I am understanding OpenCL compilation flow on GPU in order to develop OpenCL runtime for a new hardware.
I understood that OpenCL compiler is part of a vendor’s runtime library which is the heart of OpenCL. Since OpenCL kernel is compiled at runtime, hence at high level its compilation takes place in two steps:
i. source code is first converted to intermediate code.
ii. intermediate code is then translated to targeted binary code.

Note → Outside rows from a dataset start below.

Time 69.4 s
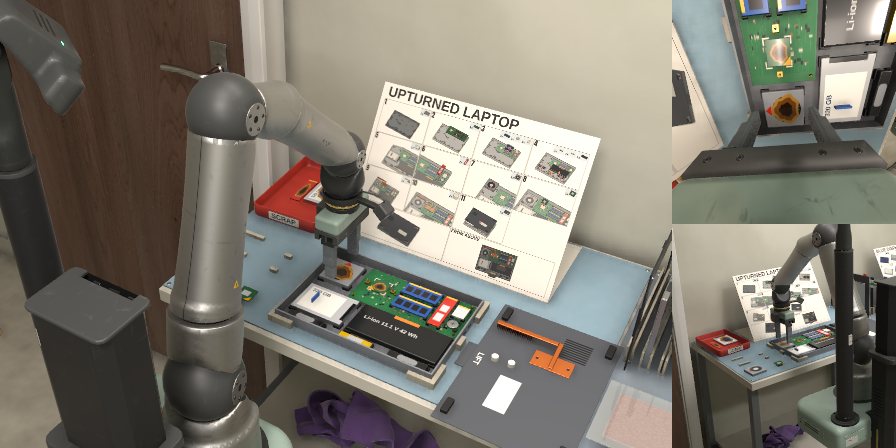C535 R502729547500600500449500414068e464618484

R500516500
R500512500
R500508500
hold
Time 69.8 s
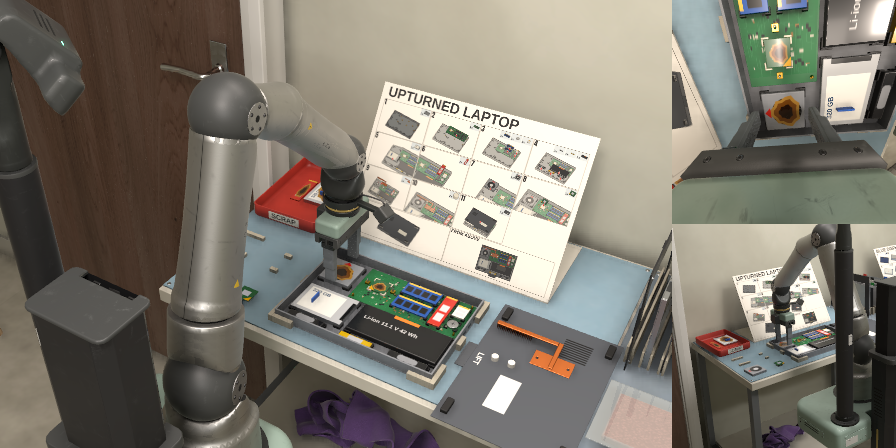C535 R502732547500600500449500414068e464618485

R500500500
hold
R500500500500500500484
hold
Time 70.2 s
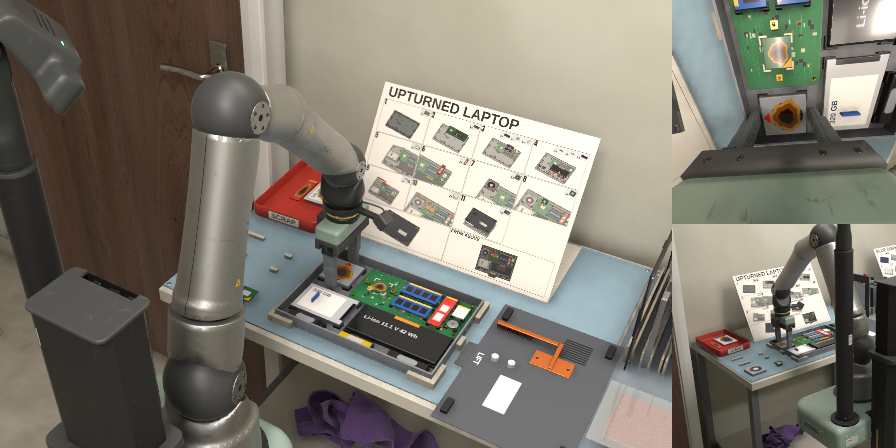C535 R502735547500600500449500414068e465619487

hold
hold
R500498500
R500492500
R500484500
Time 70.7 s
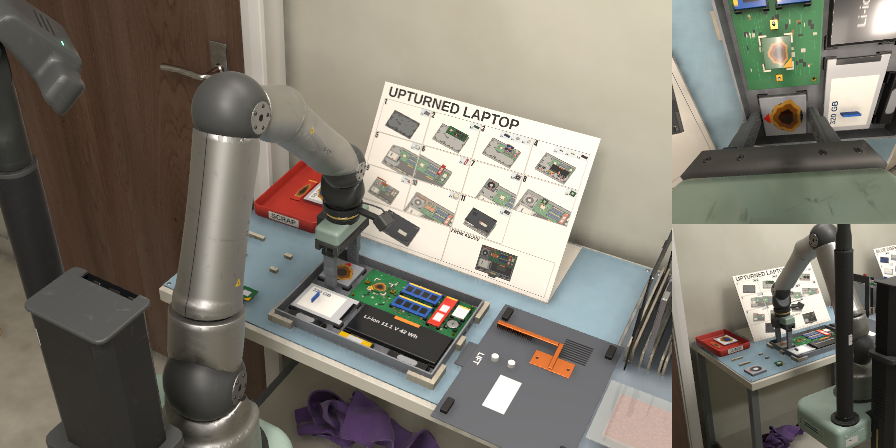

let say for example, we have a OpenCL kernel source code vectorAdd_kernel.cl :
- OpenCL compilation flow on Nvidia GPUs
a. vectorAdd_kernel.cl is first translated to LLVM IR using clang and
b. LLVM IR is converted into optimized LLVM IR using LLVM optimizer.
b. optimized LLVM IR is then translated to vectorAdd_kernel.ptx using Back-end
c. vectorAdd_kernel.ptx is then translated to vectorAdd_kernel.bin file using JIT. Nvidia uses JIT to get benefit in-case when next-generation GPUs are encounterd.
- OpenCL compilation on AMD GPUs
a. vectorAdd_kernel.cl is first translated to LLVM IR using gcc/clang
b. LLVM IR is then converted into optimzed LLVM IR using LLVM optimizer.
c. optimized LLVM IR is then converted into AMD IL.
d. AMD IL is then converted into AMD ISA using shader compiler (GPU JIT).
I understand that AMD uses back-end compilation as part of JIT, instead Nvidia which uses back-end separate from JIT.
Is that correct? If it is so then what are the advantages of using JIT separate from back-end?
Thanks for your comments/opinions,